Papst schreibt Vorwort für Buch von Missbrauchsopfer
Als Kind wurde der Schweizer Daniel Pittet von einem Priester sexuell missbraucht. Über seine Erlebnisse hat er ein Buch geschrieben, das am Donnerstag auf Deutsch erschienen ist. In einem Vorwort bittet Papst Franziskus persönlich die Opfer von Missbrauch durch katholische Priester um Vergebung und kündigt an, hart gegen Missbrauch und dessen Vertuschung vorzugehen.
Täter kommt im Buch zu Wort
Der heute 57-jährige Pittet beschreibt in dem im Herder-Verlag erschienenen Buch "Pater, ich vergebe Euch!", wie ihn ein katholischer Priester und Kapuzinerpater über vier Jahre vergewaltigte. Der damalige Jugendpfarrer missbrauchte Jungen von 1968 bis 1972 auf brutalste Weise und fotografierte die Taten. Zu Beginn der Misshandlungen war Pittet noch nicht einmal zehn Jahre alt. In dem Buch kommt auch der Täter in einem Interview aus dem Jahr 2016 zu Wort und wird mit vollem Namen genannt.
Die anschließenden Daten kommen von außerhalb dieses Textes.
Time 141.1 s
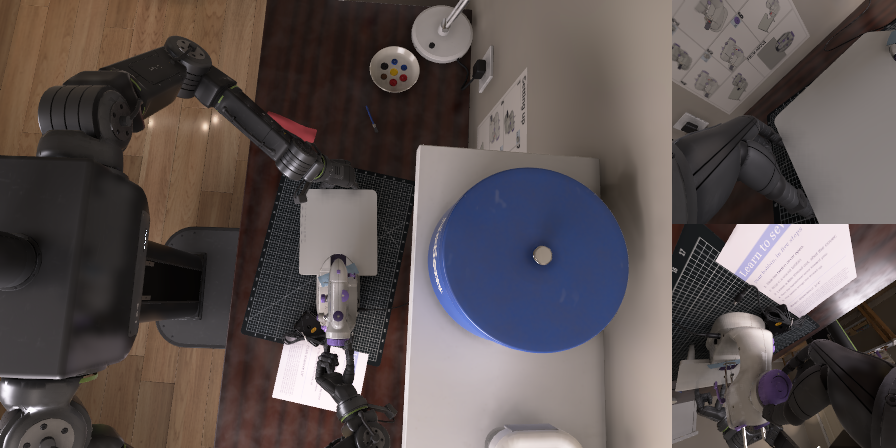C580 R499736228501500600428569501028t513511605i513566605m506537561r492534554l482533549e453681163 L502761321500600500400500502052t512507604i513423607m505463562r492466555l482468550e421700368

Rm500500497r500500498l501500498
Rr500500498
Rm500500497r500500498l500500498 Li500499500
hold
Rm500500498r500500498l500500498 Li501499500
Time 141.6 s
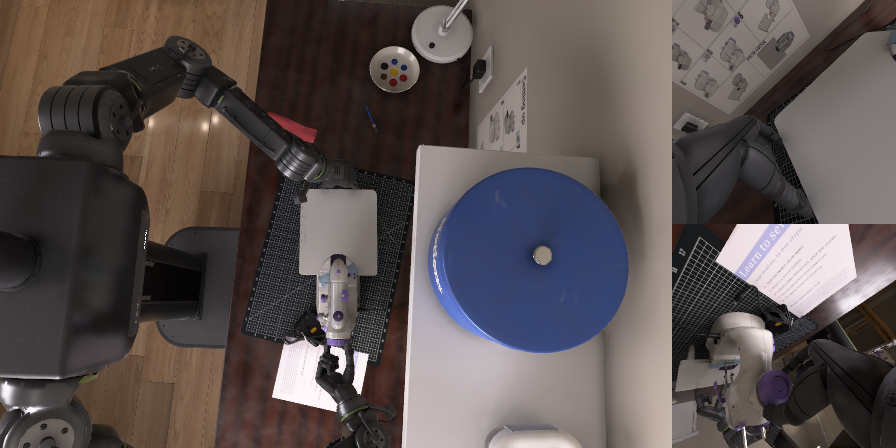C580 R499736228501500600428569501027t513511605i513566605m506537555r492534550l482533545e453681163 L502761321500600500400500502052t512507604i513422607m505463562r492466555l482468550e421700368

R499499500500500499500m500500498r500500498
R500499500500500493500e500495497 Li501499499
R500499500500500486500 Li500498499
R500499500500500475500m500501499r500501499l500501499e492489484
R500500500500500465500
Obwohl der Pater jahrelang auch andere Kinder missbrauchte, begann erst in den 1990er Jahren eine Aufarbeitung. Nach schweizerischen Medienberichten war eine juristische Aufarbeitung zu diesem Zeitpunkt nur noch teilweise möglich, da einige Taten bereits verjährt waren. 2012 wurde der Pater jedoch zu zwei Jahren Haft auf Bewährung verurteilt. Erst nach der Veröffentlichung von Pittets Buch, das schon im Februar auf Französisch und Italienisch erschienen war, wurde der Mann, der insgesamt mehr als 20 Kinder missbraucht haben soll, aus dem Klerikerstand und dem Kapuzinerorden entlassen. Er ist heute 77 Jahre alt.
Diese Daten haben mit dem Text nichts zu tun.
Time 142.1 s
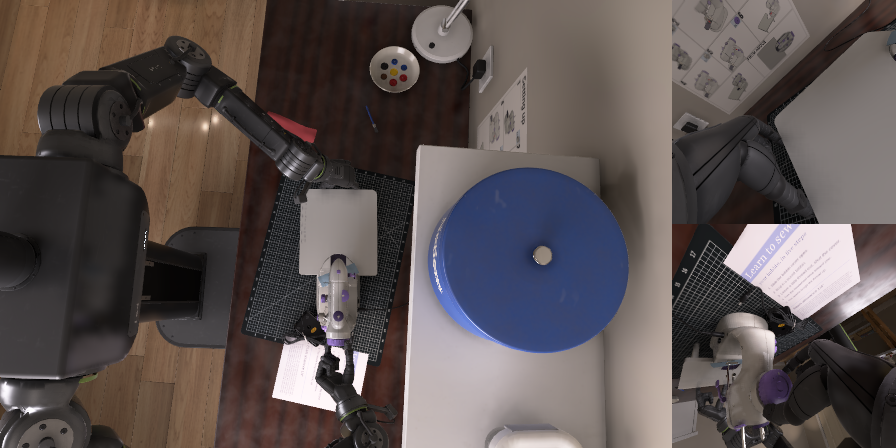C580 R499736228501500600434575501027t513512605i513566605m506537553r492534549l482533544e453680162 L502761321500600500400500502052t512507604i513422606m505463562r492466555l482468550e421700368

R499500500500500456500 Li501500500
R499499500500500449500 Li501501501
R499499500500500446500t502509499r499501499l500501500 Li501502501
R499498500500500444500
Im Vorwort des Buches erklärt Franziskus, seine Null-Toleranz-Linie gegen Missbrauch gelte auch für Bischöfe oder Kardinäle, "wenn sie diese Priester - wie es in der Vergangenheit wiederholt geschehen ist - unter ihren Schutz gestellt haben". Missbrauch sei eine "absolute Ungeheuerlichkeit und schreckliche Sünde", so der Papst. Er sei froh, dass "Daniels Zeugnis nun auch anderen Menschen zugänglich gemacht wird, damit wir alle begreifen, wie tief das Böse selbst in das Herz eines Dieners der Kircher eindringen kann". Einige Missbrauchsopfer hätten sich sogar das Leben genommen. Franziskus hatte Pittet 2015 im Vatikan persönlich getroffen und sich von dem Missbrauch berichten lassen.
In seinem Buch beschreibt Pittet, wie der pädophile und sexsüchtige Pfarrer ihn systematisch missbrauchte: auf der Schultoilette, im Ferienlager, im Kloster oder im Elternhaus des Paters. Das Umfeld im Kloster, aber auch seine eigene Familie, habe weggeschaut, so Pittet. Erst nach einer mehr als 15 Jahre dauernden Therapie sei er in der Lage gewesen, über die Taten zu sprechen. Inzwischen habe er dem Pater "vergeben", was aber nicht bedeute, dass das Leid überwunden wäre.
"Man fühlt sich zutiefst beschmutzt"
"Nach einer Vergewaltigung fühlt man sich immer zutiefst beschmutzt. Es bleibt eine unauslöschliche Spur zurück. Für immer", so Pittet. Inzwischen sei es ihm jedoch gelungen, sich endgültig von dem Missbrauch und dem Täter "zu befreien". Pittet war zunächst Priester geworden. Inzwischen ist er verheiratet und hat sechs Kinder. (gho/KNA)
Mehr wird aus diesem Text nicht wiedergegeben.